The cathedral was a church dedicated to Saint Étienne, modest as compared with its medieval successor, Notre Dame, whose sacristy is placed on the same spot, yet showing that concentration of the arts in their expression of religious spirit which has made the churches of Europe at once the treasure-house of the student and the devotee, the inspiration of the poet, and the joy of the lover of color and of line. Both of these Christian churches have stood on ground already dedicated to religion, for under the choir of Notre Dame there was discovered in 1711 a pagan altar, now the chief relic of the museum in the Thermes. The inscription on the stone places it in the reign of the emperor Tiberius (14-37 A.D.), the successor of the great Augustus. Its inscription reads: “When Tiberius was emperor the Parisian Watermen publicly raised this altar to Jupiter, best and greatest.”

[Image unavailable.]

The NautÆ Stone.

These Watermen (Nautae) seem from early days to have been an important guild, first as carriers of merchandise and later as an administrative body. In the twelfth century the band was called the Brotherhood of Water Merchants, and its head the Provost of the Water Merchants, a name given in shortened form—Provost of the Merchants—to the first magistrate of the city up to the time of the Revolution at the end of the eighteenth century. Even to-day such of the duties of the Prefect of the Seine as apply not to the Department of the Seine but to the city of Paris alone are comparable to those of the Provost of the Merchants. From the seal of the Nautae, a boat, has developed the present coat of arms of the City of Paris.

It was about the middle of the third century that the altar to greatest Jupiter began to be deserted by its worshipers, for it was then that Saint Denis came to Paris to preach the new religion, and with his coming and the Emperor Constantine’s conversion Christian churches began to be built. Even the martyrdom of Saint Denis, who, according to Gregory of Tours, “ended his earthly life by the sword,” was no check to believers. Legend has it that his head was stricken off on Montmartre, the hill towering above Paris on the north, and to-day crowned by the pearl-white dome of the basilica of the SacrÉ Coeur gleaming, mysterious, through the city’s eternal haze. The hill’s name has been said to mean “Mount of Mars,” because of a pagan altar raised upon its summit, or “Mount of the Martyr,” referring to the death of Saint Denis. Either derivation may be defended, and neither contradicts the story that the holy Bishop of Paris, decapitated, picked up his head and carried it for several miles before a kindly-disposed woman offered him burial. Over his remains a chapel was raised, restored about two centuries later by Sainte GeneviÈve, and replaced in 630 by the basilica which Dagobert I (602-638) erected to house fittingly that most holy relic, the head of the saint. The existing church was begun about five hundred years later by Suger, the minister of Louis VI who adopted the oriflamme of Saint Denis as the royal standard of France. The flag hung above the altar and was used only when the king went into battle himself. Since the English victory on the field of Agincourt (1415) it has not left the church. The banner (in replica) stands to-day in the choir behind and to the left of the high altar. Throughout the church are the tombs of the Kings of France from Dagobert to Louis XVIII—twelve centuries of royal bones.

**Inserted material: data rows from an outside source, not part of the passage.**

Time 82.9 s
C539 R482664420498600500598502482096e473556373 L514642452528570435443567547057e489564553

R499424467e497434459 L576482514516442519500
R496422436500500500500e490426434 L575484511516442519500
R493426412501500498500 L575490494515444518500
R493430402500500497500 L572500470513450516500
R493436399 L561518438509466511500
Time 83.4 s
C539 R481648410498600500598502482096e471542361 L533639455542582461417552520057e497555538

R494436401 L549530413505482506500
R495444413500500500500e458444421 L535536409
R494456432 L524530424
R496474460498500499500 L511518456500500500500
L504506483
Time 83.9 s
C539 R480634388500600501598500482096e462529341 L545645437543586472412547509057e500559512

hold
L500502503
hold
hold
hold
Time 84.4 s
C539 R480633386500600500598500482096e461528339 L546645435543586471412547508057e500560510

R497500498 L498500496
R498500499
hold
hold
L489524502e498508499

The canonization of Martin, bishop of Tours, the soldier saint who did not hesitate to divide his cloak with the shivering poor, received early recognition in Paris, where, indeed, he has always been popular. In what was in Roman days the country but is now well within the city limits a chapel was reared in his honor on the spot where he stopped to cure a leper when he was on his way to Paris. In the eleventh century it was replaced by the Priory of Saint Martin-des-Champs, which developed into one of the huge monastic establishments which were each a little world in itself during the middle ages. Another chapel to Saint Martin rose at the mainland end of the bridge leading from the island to the right bank.

It was a fair and prosperous city that the world conquerors had nursed beside the Seine; it remained for time to prove whether its five centuries of growth had made it strong and sound or whether its heart was rotten and its roots uncertain of their hold.